WTI oil futures are trading slightly above the 112.00 price level following a bearish pullback off a recorded twelve-week high, just shy of the 120.00 barrier in which the three-week rally stretched to. Despite the deep retreat in the price of the black liquid below even the March high of 116.62, the ascending simple moving averages (SMAs) are still endorsing the positive structure in the commodity.
The short-term oscillators are skewed to the downside championing the recent amplified selling in oil. The MACD, in the positive region, is implying that positive forces are waning, while the negatively charged RSI and stochastic oscillator are both indicating that selling forces are growing. Note that the MACD and the RSI are still in bullish regions as the price action maintains an upside structure.
Sustaining the current price trajectory, downside friction could persist from the 112.00 hurdle before sellers encounter a support zone from the mid-Bollinger band at 110.00 until the 108.59 nearby low. A break of this key obstacle could signify a return to slightly lower prices in the commodity with the 50-day SMA at 105.74 providing the next potential upside defence. In the event selling interest endures and drives the price past the May 19 trough of 103.24, the spotlight may then turn to the 100.00 price mark, where the 100-day SMA and the lower Bollinger band are currently located.

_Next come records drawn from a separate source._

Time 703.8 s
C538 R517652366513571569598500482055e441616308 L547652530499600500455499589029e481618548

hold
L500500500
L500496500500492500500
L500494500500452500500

On the flipside, if buyers generate positive traction from the 112.00 region, which pilots the price of oil beyond the 114.00 border, they may then aim for the upper Bollinger band, which is residing between the 117.85 barrier and the 119.97 twelve-week peak. From here, successful bullish developments that conquer the 120.00 border could seek out the next potential resistance section linking the 125.00 level with the 126.80 obstacle.

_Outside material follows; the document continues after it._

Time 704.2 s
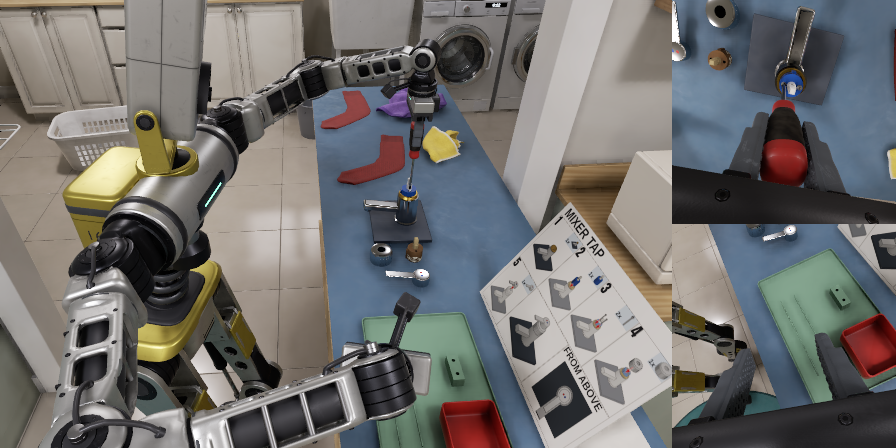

Summarizing, WTI oil futures’ appreciating outlook has yet to crumble despite the noticeable withdrawal in the price from the 120.00 border. For the bullish bearing to endure, the price would need to dwell north of the mid-Bollinger band, basically the 108.59-110.00 support area. Yet, a price dive extending beneath the 108.59 low could begin to dissolve the recent positive structure, limiting near-term positive prospects.